Based on digital twin technology, this article develops a real-time data-driven virtual monitoring system for turbine rotor operation in thermal power plants. By building a physical rule fusion model of rotor operation and establishing a geometric behavior mapping method for rotor operation in virtual scenarios, the physical state monitoring, and abnormal rotor operation state prediction are realized. Finally, by analyzing the geometric transformation relationship of the 3D model of the equipment in space, the motion control of the equipment model in the virtual scene of the production line is completed based on the Unity3D engine and real-time data, and the collision detection of the equipment in motion is realized by building the collision body of the equipment in the virtual scene. This provides a theoretical approach to realizing the digital twin of the device at the geometric level. The real-time physical data of rotor operation is uploaded into the digital twin, where the real-time status information is used for dynamic updating of the digital twin, and the rotor operation fault gas data is diagnosed through the fault diagnosis model stored in the behavioral model of the digital twin, and the rotor operation fault results and the maintenance plan are displayed on the system interactive interface for reference and timely maintenance by engineers.
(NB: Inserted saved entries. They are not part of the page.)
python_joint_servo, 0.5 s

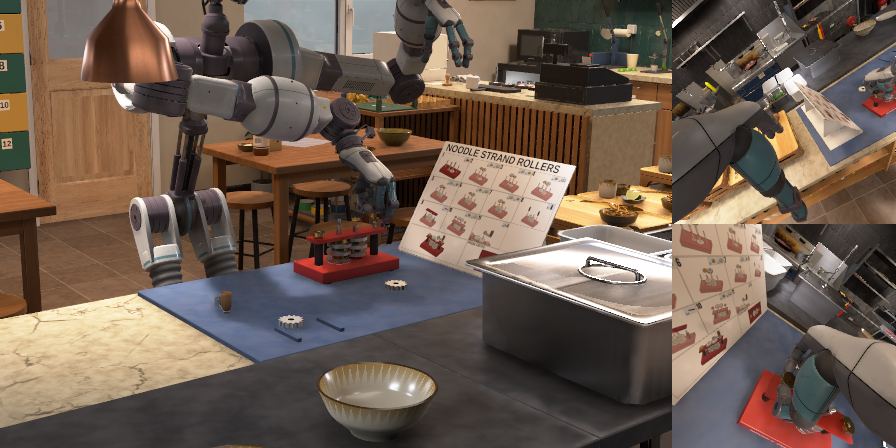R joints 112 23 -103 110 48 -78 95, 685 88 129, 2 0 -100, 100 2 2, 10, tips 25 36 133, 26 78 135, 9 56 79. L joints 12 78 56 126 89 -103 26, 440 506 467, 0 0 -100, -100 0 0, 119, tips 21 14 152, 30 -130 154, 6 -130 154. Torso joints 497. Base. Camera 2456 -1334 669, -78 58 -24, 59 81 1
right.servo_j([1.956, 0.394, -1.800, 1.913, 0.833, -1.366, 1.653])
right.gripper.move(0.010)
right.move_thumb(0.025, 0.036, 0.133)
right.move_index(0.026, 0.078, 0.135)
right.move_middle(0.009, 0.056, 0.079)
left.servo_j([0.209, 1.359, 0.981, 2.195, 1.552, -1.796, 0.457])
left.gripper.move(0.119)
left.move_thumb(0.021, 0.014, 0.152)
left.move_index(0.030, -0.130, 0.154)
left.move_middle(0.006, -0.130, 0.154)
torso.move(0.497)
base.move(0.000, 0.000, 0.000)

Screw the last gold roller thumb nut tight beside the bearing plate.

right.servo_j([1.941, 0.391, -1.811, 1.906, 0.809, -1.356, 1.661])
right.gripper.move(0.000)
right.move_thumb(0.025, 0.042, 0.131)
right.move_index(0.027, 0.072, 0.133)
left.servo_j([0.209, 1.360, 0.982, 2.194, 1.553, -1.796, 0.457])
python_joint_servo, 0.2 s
Although this article has studied the fault diagnosis of turbine rotor operation in thermal power plants based on digital twin, optimized the relevant algorithms, performed experimental verification, and finally designed the fault diagnosis system, some issues need to be further investigated due to time constraints. The application of data science and simulation technology in this article is not sufficient, and further consideration of the application scenarios and matching of data science and simulation technology in manufacturing unit control is needed.

Data Availability

The data used to support the findings of this study are available from the corresponding author upon request.

Conflicts of Interest

The authors declare that they have no conflicts of interest.

Acknowledgments

This work was supported by GD Power Shuangwei Inner Mongolia Shanghaimiao Energy Co., Ltd.